Navaswara.com – Sebuah penegasan yang lugas meluncur dari Presiden Prabowo Subianto, yakni pembangunan sistem perkeretaapian nasional akan menyematkan diri sebagai salah satu fokus utama dalam manuver kebijakan pemerintahannya. Deklarasi ini bukan janji manis di atas kertas semata, melainkan disampaikan langsung oleh Kepala Negara dalam pidato peresmian Stasiun Tanah Abang Baru di Jakarta, Selasa (04/11).
“Dan memang sistem kereta api kita ini akan menjadi fokus perhatian dari program pemerintah yang saya pimpin,” ujar Presiden Prabowo, menggarisbawahi komitmen serius yang tengah digagas.
Kendati mengakui bahwa priortias mutlak pada tahun pertama jabatannya adalah mengamankan ketersediaan pangan nasional, Prabowo menjelaskan, sektor transportasi publik tak lantas diabaikan. Ia memandang sektor ini sebagai elemen integral dari strategi pembangunan ekonomi berkeadilan. Baginya, transportasi massal, khususnya kereta api, memiliki dampak yang paling nyata dan langsung terasa pada denyut nadi kesejahteraan masyarakat menengah dan bawah.
Sikap ini bukan tanpa alasan. Kereta api, menurutnya, adalah solusi yang merangkul lapisan mayoritas alih-alih minoritas elit.
“Kereta api akhirnya menjadi salah satu faktor membantu rakyat, membantu rakyat menengah dan rakyat bawah. Kalau orang kaya dia bisa naik pesawat. Tapi rakyat sebagian besar akan merasakan manfaat daripada kereta api,” tegasnya, memberi penekanan tajam pada aspek pemerataan.
Tambahan Rangkaian dan Ekspansi Jaringan
Komitmen tersebut segera diterjemahkan dalam aksi konkret di lapangan. Dalam forum yang sama, Prabowo menyetujui segera dilakukannya pengadaan 30 rangkaian baru KRL Jabodetabek, sebuah investasi yang menelan estimasi total sekitar Rp5 triliun. Penambahan armada ini, sebutnya, adalah wujud nyata upaya pemerintah menyajikan layanan transportasi publik yang benar-benar aman, nyaman, dan terjangkau.

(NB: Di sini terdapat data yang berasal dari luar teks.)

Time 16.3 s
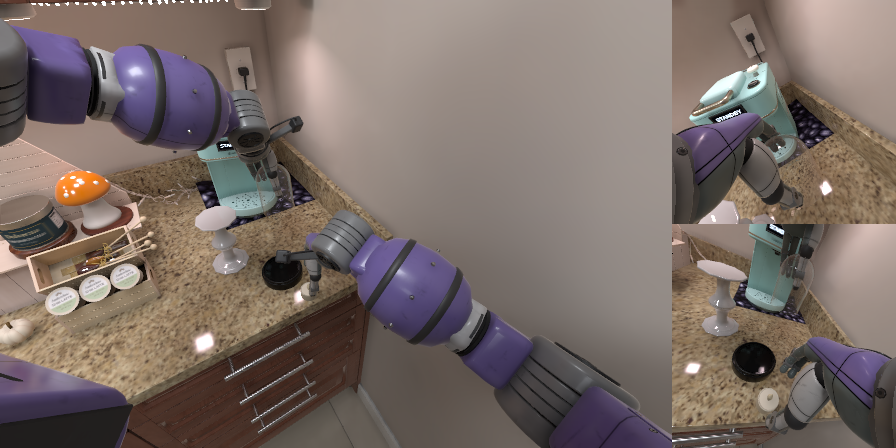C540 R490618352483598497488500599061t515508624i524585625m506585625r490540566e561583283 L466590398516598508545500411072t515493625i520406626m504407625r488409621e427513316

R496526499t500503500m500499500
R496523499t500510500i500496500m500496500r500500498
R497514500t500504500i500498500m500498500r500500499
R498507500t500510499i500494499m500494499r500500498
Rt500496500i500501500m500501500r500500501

“Kalau untuk rakyat banyak saya tidak ragu-ragu. Uangnya kita hemat tapi kepentingan rakyat di atas segala kepentingan dan saya minta harus dilaksanakan dalam waktu yang sesingkat-singkatnya,” imbuh Prabowo.
Visi pembangunan kereta api ini tidak hanya terkungkung di area perkotaan padat. Prabowo juga memberi arahan tegas untuk menggelar ekspansi jaringan perkeretaapian nasional hingga melintasi batas-batas pulau. Ia menunjuk nama-nama besar: Sumatra, Kalimantan, Jawa, dan Sulawesi, sebagai target perluasan. Tujuan utamanya jelas, menekan biaya logistik yang selama ini membebani, sekaligus meningkatkan daya saing ekonomi nasional di kancah yang lebih luas.
“Jadi nanti saya kasih petunjuk ke Menko Infrastruktur, ya rencanakan yang baik Trans Sumatra Railway, Trans Kalimantan Railway, Trans Sulawesi Railway,” ucap Prabowo, membuka peta jalan infrastruktur lintas pulau.
Di penghujung sambutannya, sebuah pesan penting disampaikan untuk menjaga keberlanjutan. Prabowo menyeru agar seluruh pihak menaruh perhatian pada pemeliharaan dan keselamatan fasilitas publik yang telah dibangun dengan dana rakyat.
“Rel-rel kereta api dijaga, keamanan, keselamatan. Pintu-pintu Lintasan harus segera dibangun. Tidak boleh ada kecelakaan lagi,” pungkasnya.